Escrevi este texto quando o poeta Gerardo Mello Mourão completou 90 anos, mais especificamente, em 8 de janeiro de 2007, atendendo a um pedido do poeta Florisvaldo Mattos, editor-chefe do jornal A Tarde, de Salvador. A essa altura, Gerardo já estava em coma. O texto só foi publicado no dia 10 de fevereiro e teve uma grande repercussão, sendo reproduzido em vários outros jornais, sites e blogs, do Brasil e de outros países.

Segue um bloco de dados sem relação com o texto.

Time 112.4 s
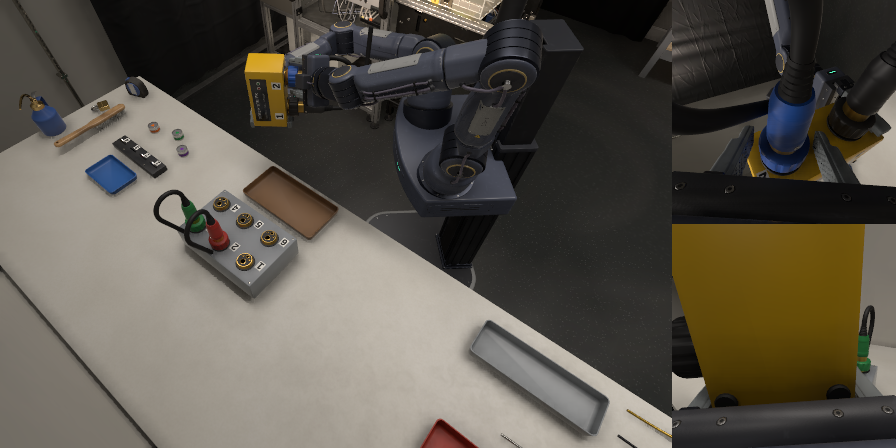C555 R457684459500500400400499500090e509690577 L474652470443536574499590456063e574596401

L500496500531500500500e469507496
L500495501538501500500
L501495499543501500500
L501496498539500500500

No dia 9 de março de 2007, praticamente um mês depois, o Vate de Ipueiras viria a falecer, vítima de falência múltipla de órgãos.
Gerardo Mello Mourão chega aos 90 anos – completados no dia 8 de janeiro – como uma das vozes mais representativas da Literatura Brasileira contemporânea. Um poeta de expressão singular, considerado por vários críticos e muitos escritores – entre eles Carlos Drummond de Andrade, Wilson Martins, José Cândido de Carvalho e Octavio de Faria – como o poeta maior do Brasil.
Nascido em 1917, no pé da serra do Ibiapaba, em Ipueiras, sertão do Ceará, Gerardo teve uma vida bastante acidentada e cheia de aventuras. Sua obra tem merecido, ao longo de mais de meio século, a atenção de grandes nomes da Literatura Ocidental, como Ezra Pound, Octavio Paz, Jorge Luis Borges e Robert Graves.
Aos 11 anos foi para o Seminário São Clemente, em Congonhas do Campo, Minas Gerais, onde permaneceu até os dezoito, período em que aprendeu nove idiomas e traduziu, num exercício diário, textos do grego e do latim, de Homero e Píndaro, Virgílio e Horácio, Ovídio e Propércio.
Abandonou o convento em 1935, poucos meses antes de proferir os votos de pobreza, castidade e obediência. Começou a estudar direito, mas abandonou. Logo em seguida, aderiu ao Integralismo, assim como Câmara Cascudo e Adonias Filho, conduzido para o movimento pelo crítico Tristão de Athayde.
Foi preso 18 vezes durante as ditaduras do Estado Novo e Militar. Numa delas, ficou no cárcere cinco anos e dez meses (1942 – 1948), quando escreveu o célebre romance O Valete de Espadas e dez elegias de perdição reunidas no livro Cabo das Tormentas. Viajou por toda a Europa, América e Brasil.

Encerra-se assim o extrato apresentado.